If you have heard Ujenzi only in the context of corporate diversity training or a viral leadership quote, you have not really heard Ujenzi. Ujenzi in Action: A Workplace Story? The version of the word that survives in East Africa is older, stranger, and more demanding than the version that travels.
What Ujenzi Actually Means
Let me give the canonical definition first, then try to do a little better. Ujenzi is the Swahili word for 'building' or 'construction,' and like many such words it carries more than its literal meaning. To do ujenzi is to be engaged in the long, communal, often unglamorous work of putting one stone on another until something stands.
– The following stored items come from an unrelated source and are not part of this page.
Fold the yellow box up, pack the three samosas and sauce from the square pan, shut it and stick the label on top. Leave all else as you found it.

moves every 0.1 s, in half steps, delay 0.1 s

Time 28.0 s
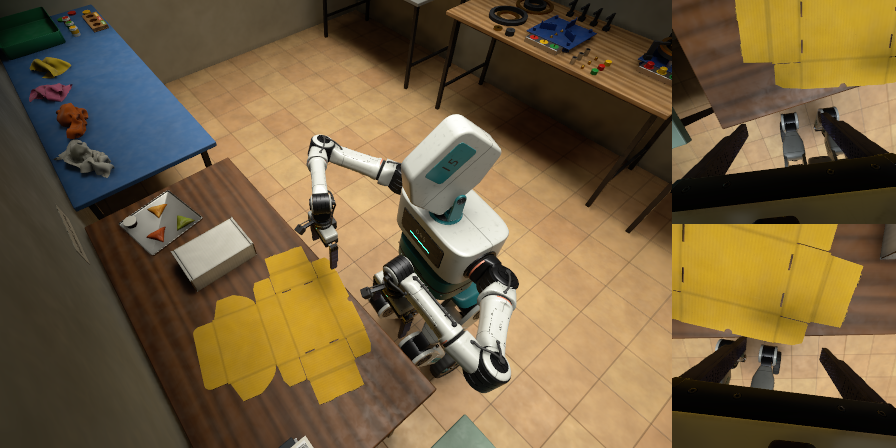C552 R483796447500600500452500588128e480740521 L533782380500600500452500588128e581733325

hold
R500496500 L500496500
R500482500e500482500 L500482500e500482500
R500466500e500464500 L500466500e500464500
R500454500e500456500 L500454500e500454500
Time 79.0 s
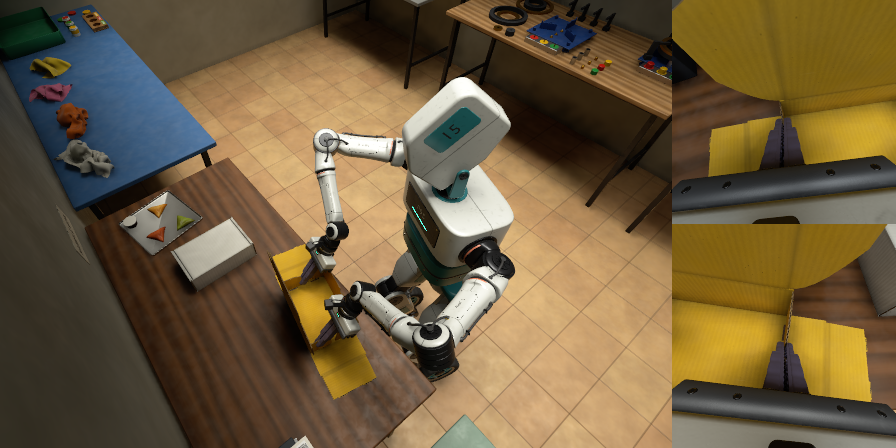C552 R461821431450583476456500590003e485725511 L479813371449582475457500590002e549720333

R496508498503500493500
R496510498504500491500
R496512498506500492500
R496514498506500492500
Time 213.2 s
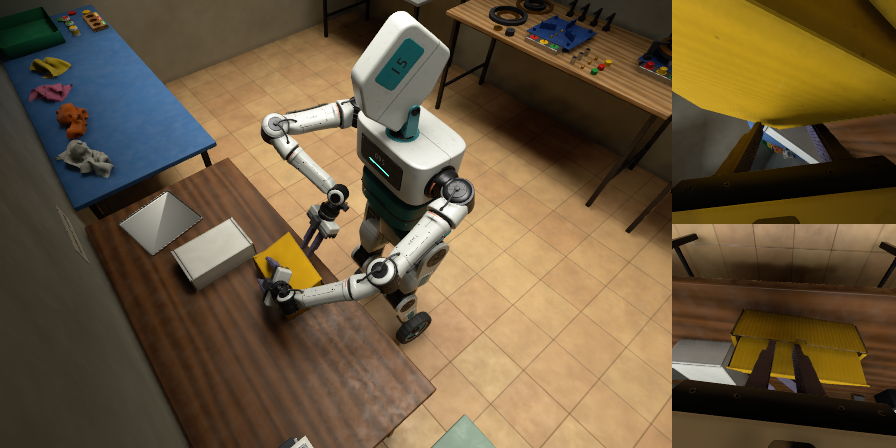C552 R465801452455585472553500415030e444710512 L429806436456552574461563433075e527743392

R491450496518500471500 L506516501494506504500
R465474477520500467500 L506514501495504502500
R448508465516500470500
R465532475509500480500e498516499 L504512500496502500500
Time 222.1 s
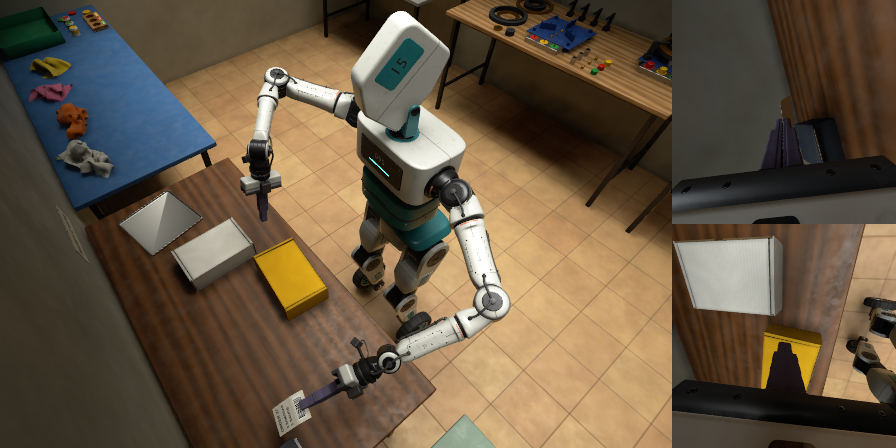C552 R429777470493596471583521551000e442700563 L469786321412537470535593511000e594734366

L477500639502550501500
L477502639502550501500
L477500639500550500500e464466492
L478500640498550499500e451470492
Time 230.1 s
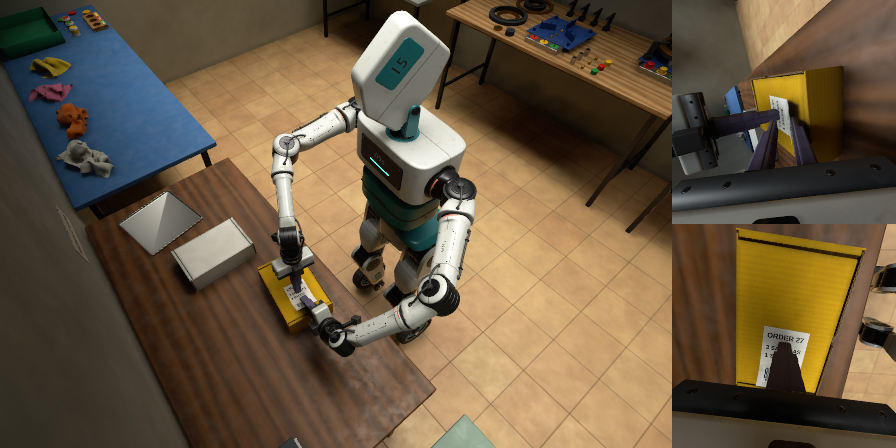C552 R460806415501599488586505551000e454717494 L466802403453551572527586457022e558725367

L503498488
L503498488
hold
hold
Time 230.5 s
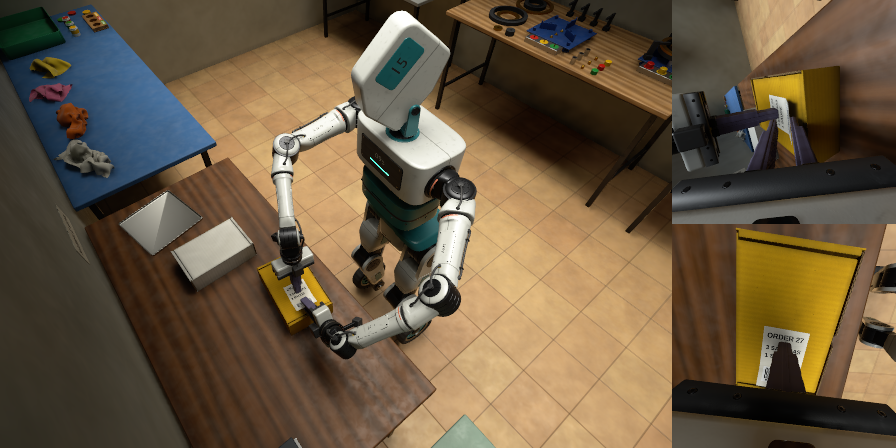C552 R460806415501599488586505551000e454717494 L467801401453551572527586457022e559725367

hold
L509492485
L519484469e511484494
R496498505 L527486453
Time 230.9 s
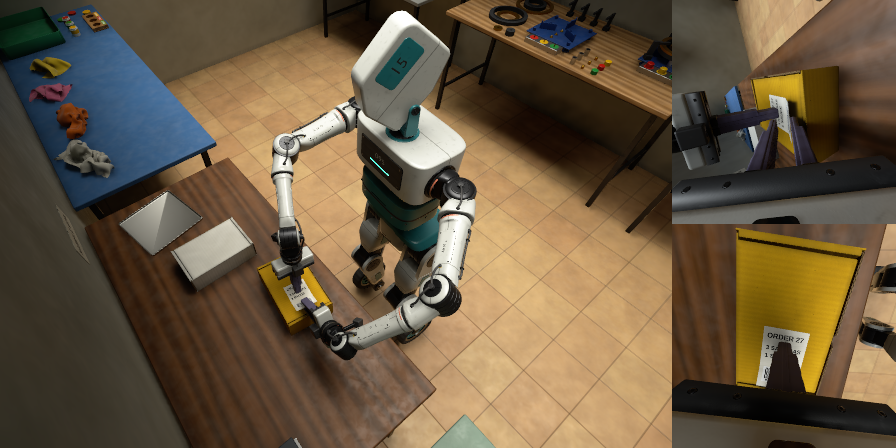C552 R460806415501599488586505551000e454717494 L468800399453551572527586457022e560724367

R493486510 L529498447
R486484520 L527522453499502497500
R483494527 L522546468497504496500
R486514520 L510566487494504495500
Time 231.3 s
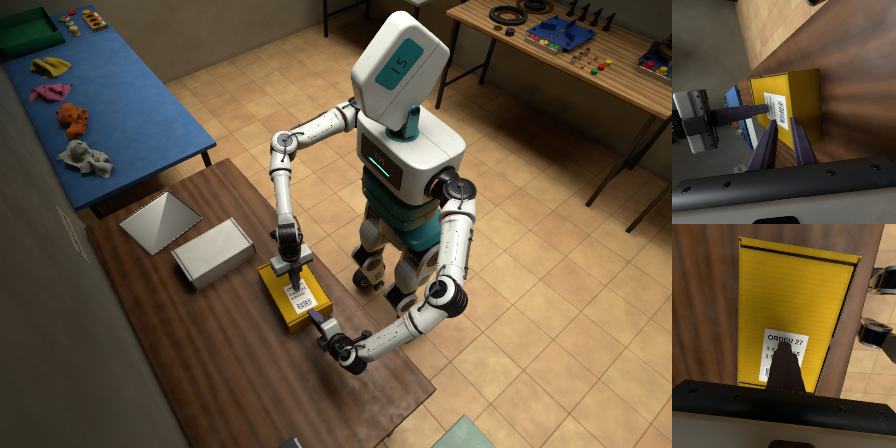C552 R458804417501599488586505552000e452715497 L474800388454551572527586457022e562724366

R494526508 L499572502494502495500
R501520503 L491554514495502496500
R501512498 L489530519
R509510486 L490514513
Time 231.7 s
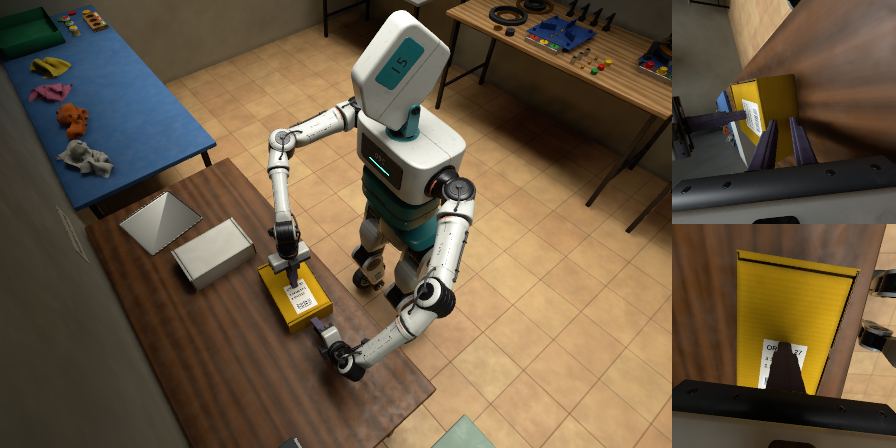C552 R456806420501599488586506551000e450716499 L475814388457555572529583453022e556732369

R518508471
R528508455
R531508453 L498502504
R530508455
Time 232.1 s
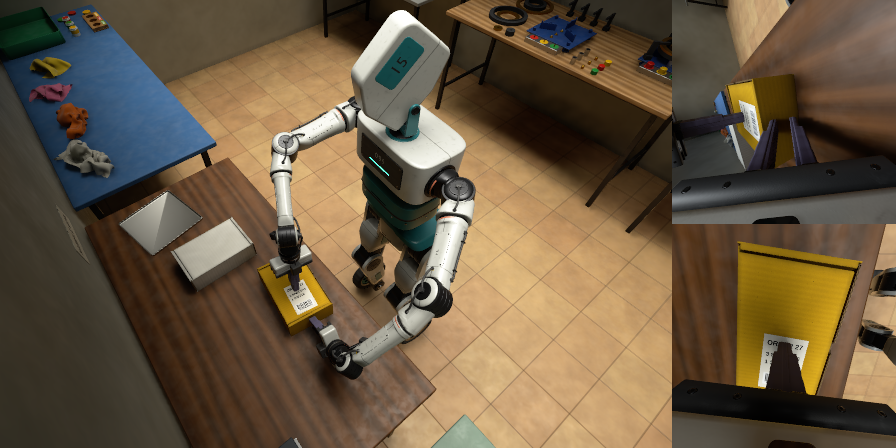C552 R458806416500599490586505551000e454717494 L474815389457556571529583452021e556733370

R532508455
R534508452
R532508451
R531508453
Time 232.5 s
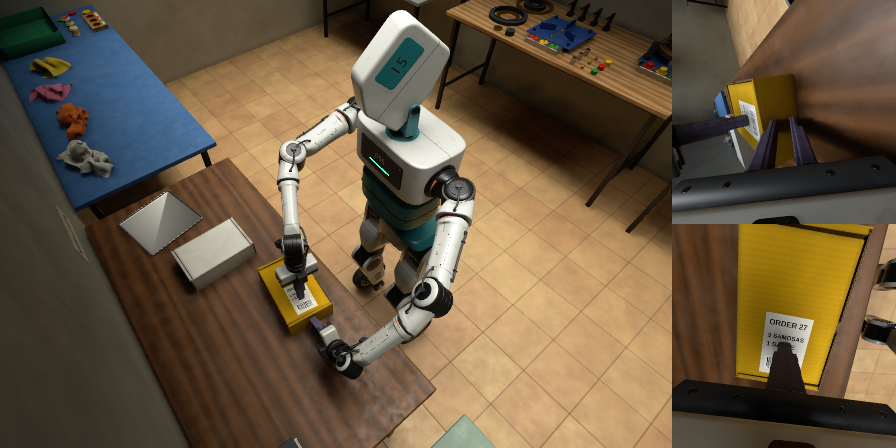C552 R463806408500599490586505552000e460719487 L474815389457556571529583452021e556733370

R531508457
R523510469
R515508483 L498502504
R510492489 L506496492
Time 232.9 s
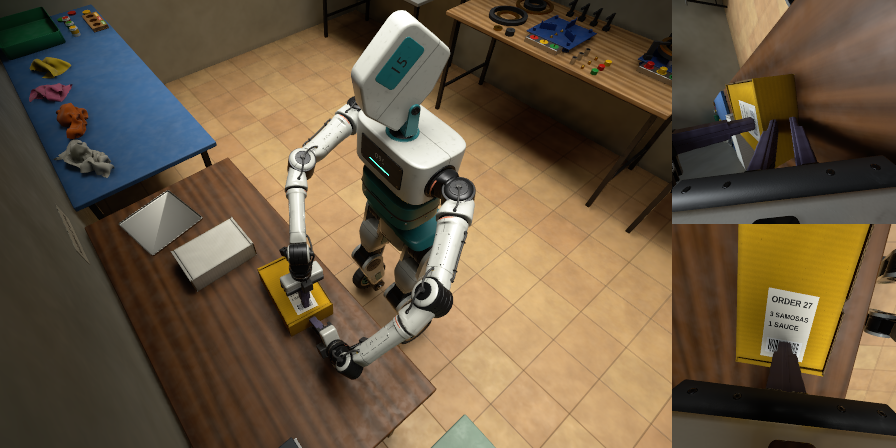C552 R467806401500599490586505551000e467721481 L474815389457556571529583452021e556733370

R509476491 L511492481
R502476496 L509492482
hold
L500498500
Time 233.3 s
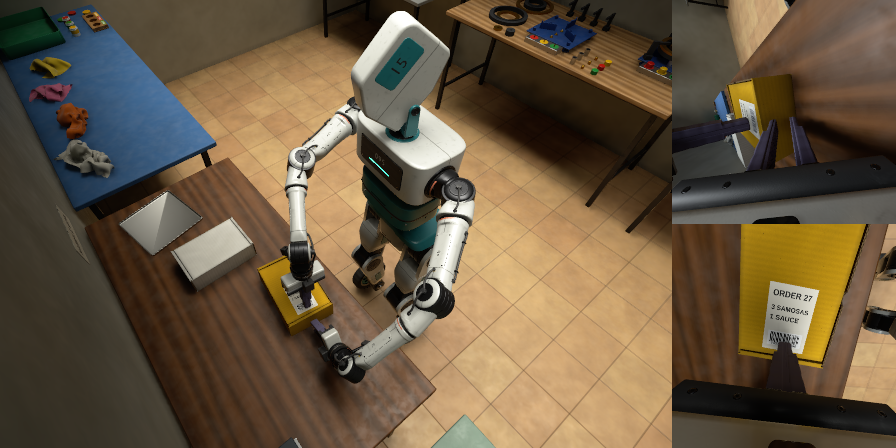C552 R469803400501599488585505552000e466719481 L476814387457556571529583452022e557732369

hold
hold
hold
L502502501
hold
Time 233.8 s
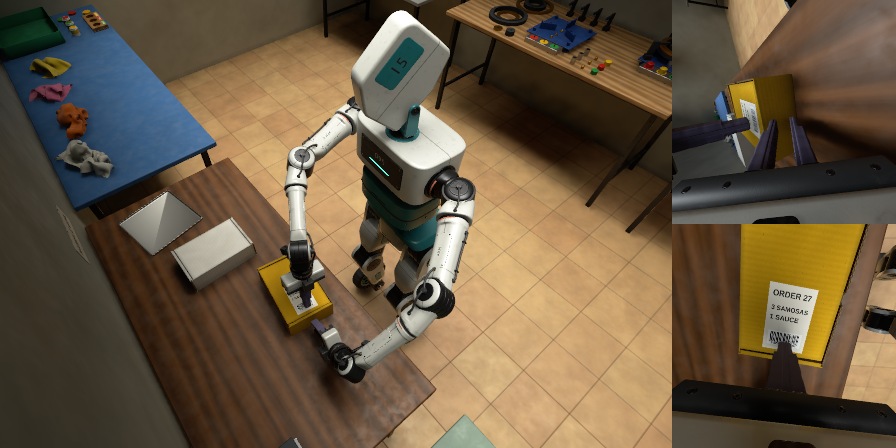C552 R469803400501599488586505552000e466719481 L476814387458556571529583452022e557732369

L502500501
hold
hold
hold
It is the antidote to the modern startup mythology of the heroic founder. It names the way real things — schools, neighbourhoods, marriages, careers, character — actually get built: slowly, with many hands, over time. The canonical version is correct but tame. The full version of Ujenzi is less polite, more demanding, and more interesting. It does not flatter the reader who has just discovered it.
Ujenzi ni pole pole.Swahili — Building is slow, slow.
The Question This Post Is About
A short, illustrative case study showing Ujenzi reshaping a real workplace dilemma. The question is worth taking seriously, because Ujenzi is one of those concepts that loses its shape when handled carelessly — and recovers it as soon as the reader is willing to slow down and listen.
Take a small, ordinary case. A team of nine. A project that was supposed to take a quarter is now in its second. The manager has the option to find a single person to assign blame to and to move on. The Ujenzi reading offers a different question: what did we, as a team, fail to make possible for the person carrying this work? Documentation, onboarding, and internal systems are treated as the foundations of the building. The case is not unusual. The reading of it, in the spirit of Ujenzi, is.
A Second Angle
Notice what the case is not asking. It is not asking who is to blame. It is not asking how to make the situation more efficient. It is asking what Ujenzi would have us do here, with these particular people, in this particular knot. Documentation, onboarding, and internal systems are treated as the foundations of the building. The discipline of asking the Ujenzi question — instead of the efficiency question, or the blame question — is what changes a working life over years.
Where the Concept Resists
There is a real risk in romanticising Ujenzi. The Swahili / East African traditions that produced it have always also produced internal critics — voices warning against the misuse of communal philosophy to demand conformity, to silence the young, to protect bad behaviour by elders. The honest defender of Ujenzi keeps those critics at the table.
What to Do With This
If you are new to Ujenzi, the most useful place to start is not with a study or a course but with a question, asked of yourself, at the end of an ordinary day: who held me up today, and whom did I hold? Sit with the answer. Do not improve it yet. The concept will deepen on its own, repeated, over weeks. This is how Ujenzi actually enters a life.